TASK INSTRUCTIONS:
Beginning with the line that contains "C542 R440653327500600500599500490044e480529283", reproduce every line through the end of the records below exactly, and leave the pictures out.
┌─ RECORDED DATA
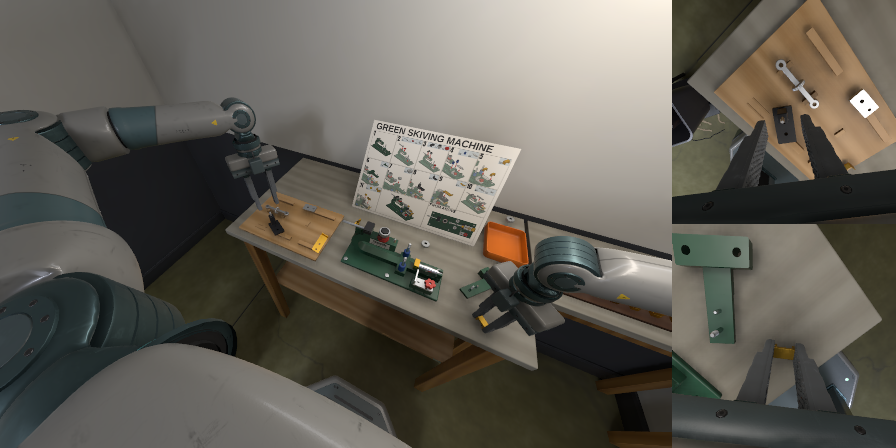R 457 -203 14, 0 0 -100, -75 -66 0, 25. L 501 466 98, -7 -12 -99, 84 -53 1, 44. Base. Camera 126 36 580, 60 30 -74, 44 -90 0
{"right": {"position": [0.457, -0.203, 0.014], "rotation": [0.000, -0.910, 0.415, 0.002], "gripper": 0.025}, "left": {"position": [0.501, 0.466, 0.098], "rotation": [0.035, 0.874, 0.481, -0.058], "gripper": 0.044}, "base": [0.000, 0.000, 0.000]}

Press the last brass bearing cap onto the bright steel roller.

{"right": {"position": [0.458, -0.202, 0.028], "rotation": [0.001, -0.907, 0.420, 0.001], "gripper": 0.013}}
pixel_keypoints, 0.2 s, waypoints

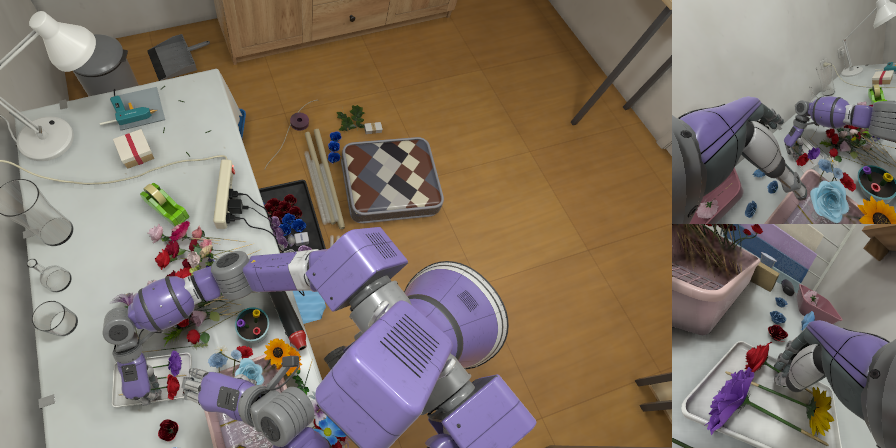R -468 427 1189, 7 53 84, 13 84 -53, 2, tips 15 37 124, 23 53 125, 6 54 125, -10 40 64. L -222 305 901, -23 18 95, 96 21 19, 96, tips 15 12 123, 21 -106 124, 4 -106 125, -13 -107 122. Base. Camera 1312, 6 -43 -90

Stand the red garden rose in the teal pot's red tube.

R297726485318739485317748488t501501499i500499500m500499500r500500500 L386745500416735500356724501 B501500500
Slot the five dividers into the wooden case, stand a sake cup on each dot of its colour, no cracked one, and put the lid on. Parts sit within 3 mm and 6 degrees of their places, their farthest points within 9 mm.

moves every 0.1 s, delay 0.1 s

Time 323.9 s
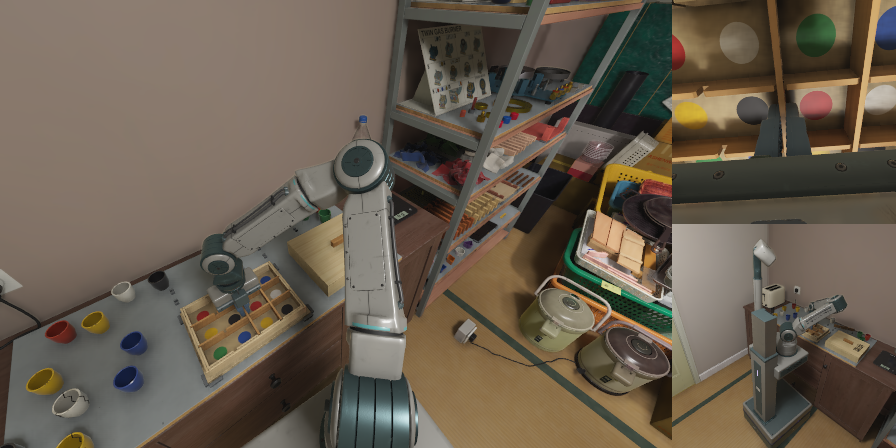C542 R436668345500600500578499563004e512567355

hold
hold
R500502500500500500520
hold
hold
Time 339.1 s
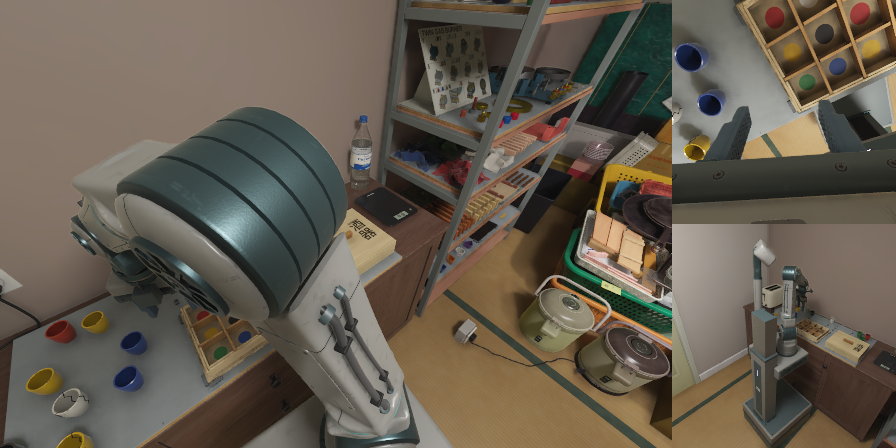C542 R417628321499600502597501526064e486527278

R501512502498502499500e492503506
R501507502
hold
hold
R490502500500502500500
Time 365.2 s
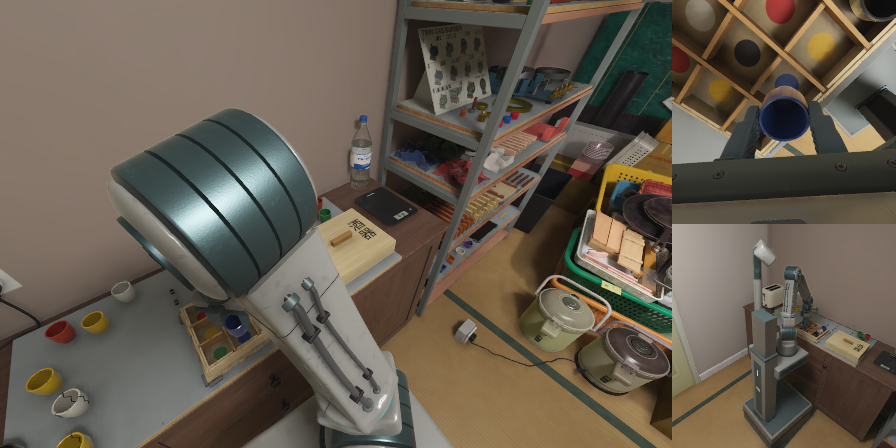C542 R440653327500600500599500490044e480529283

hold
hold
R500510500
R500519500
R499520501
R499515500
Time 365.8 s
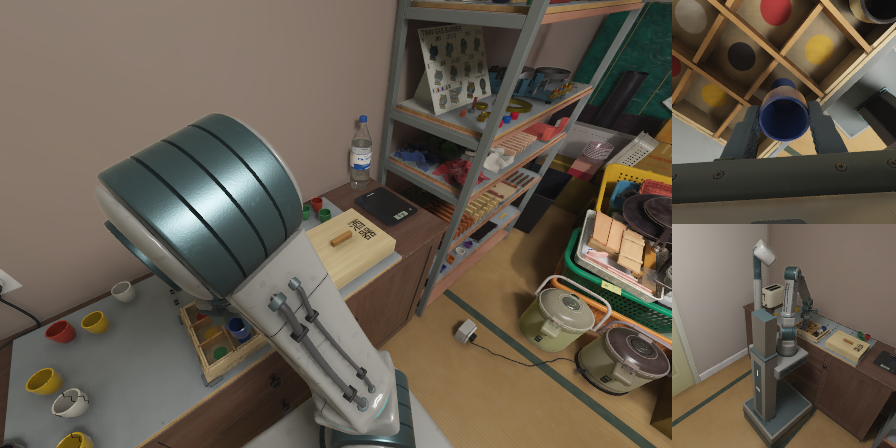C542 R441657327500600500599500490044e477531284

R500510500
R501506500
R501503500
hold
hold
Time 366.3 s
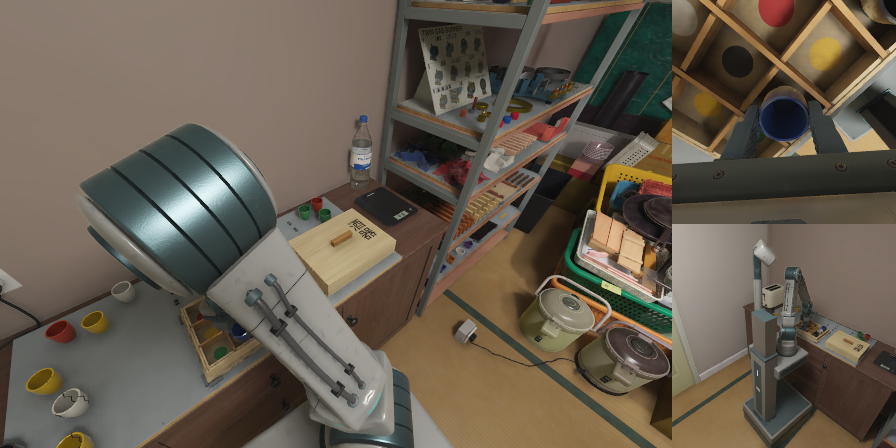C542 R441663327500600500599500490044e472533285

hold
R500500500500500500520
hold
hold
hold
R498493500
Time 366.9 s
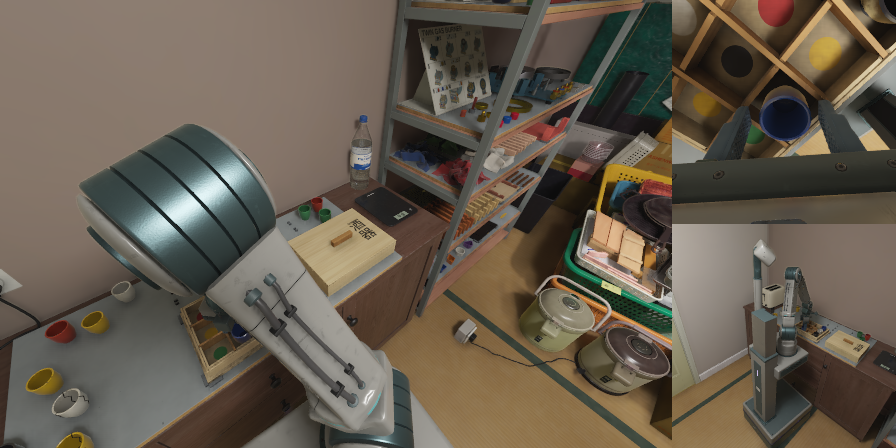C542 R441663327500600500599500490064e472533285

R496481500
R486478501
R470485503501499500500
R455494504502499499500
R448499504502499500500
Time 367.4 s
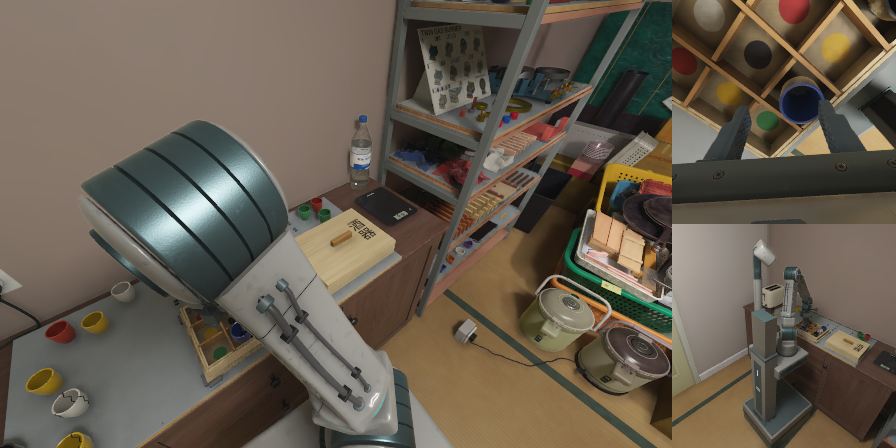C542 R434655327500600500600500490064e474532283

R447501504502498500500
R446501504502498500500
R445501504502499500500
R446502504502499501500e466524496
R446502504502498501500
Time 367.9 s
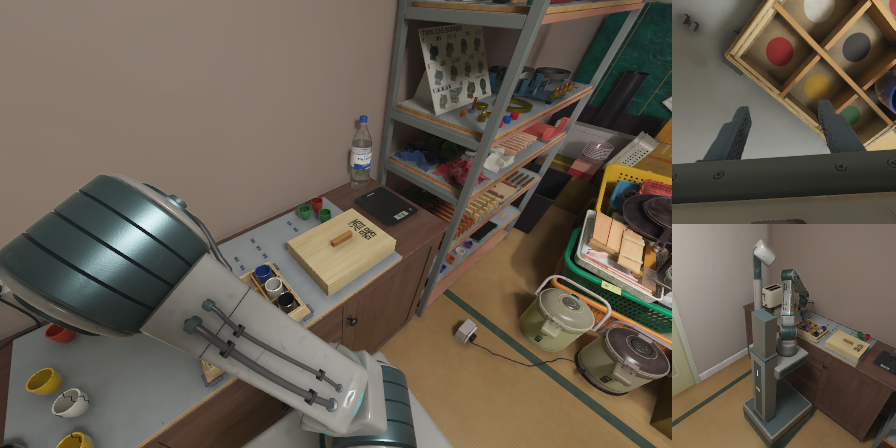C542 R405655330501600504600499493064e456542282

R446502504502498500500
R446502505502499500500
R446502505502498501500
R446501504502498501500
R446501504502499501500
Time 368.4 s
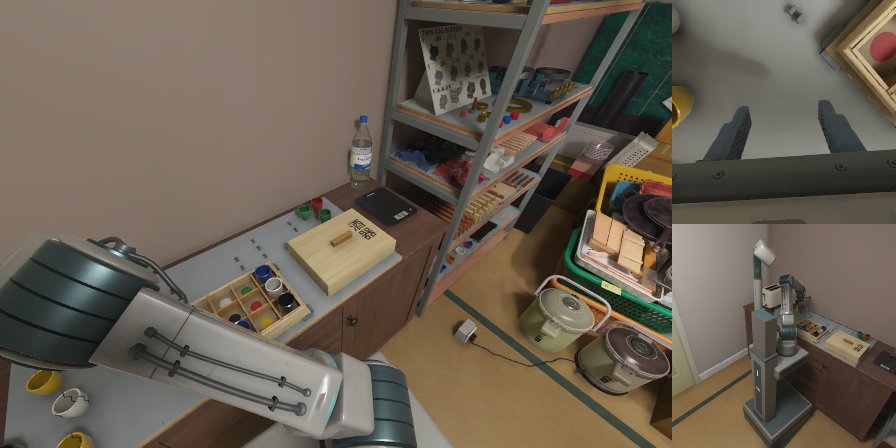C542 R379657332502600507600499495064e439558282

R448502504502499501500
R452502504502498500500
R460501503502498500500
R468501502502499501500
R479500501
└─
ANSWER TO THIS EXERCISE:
C542 R440653327500600500599500490044e480529283

hold
hold
R500510500
R500519500
R499520501
R499515500
Time 365.8 s
C542 R441657327500600500599500490044e477531284

R500510500
R501506500
R501503500
hold
hold
Time 366.3 s
C542 R441663327500600500599500490044e472533285

hold
R500500500500500500520
hold
hold
hold
R498493500
Time 366.9 s
C542 R441663327500600500599500490064e472533285

R496481500
R486478501
R470485503501499500500
R455494504502499499500
R448499504502499500500
Time 367.4 s
C542 R434655327500600500600500490064e474532283

R447501504502498500500
R446501504502498500500
R445501504502499500500
R446502504502499501500e466524496
R446502504502498501500
Time 367.9 s
C542 R405655330501600504600499493064e456542282

R446502504502498500500
R446502505502499500500
R446502505502498501500
R446501504502498501500
R446501504502499501500
Time 368.4 s
C542 R379657332502600507600499495064e439558282

R448502504502499501500
R452502504502498500500
R460501503502498500500
R468501502502499501500
R479500501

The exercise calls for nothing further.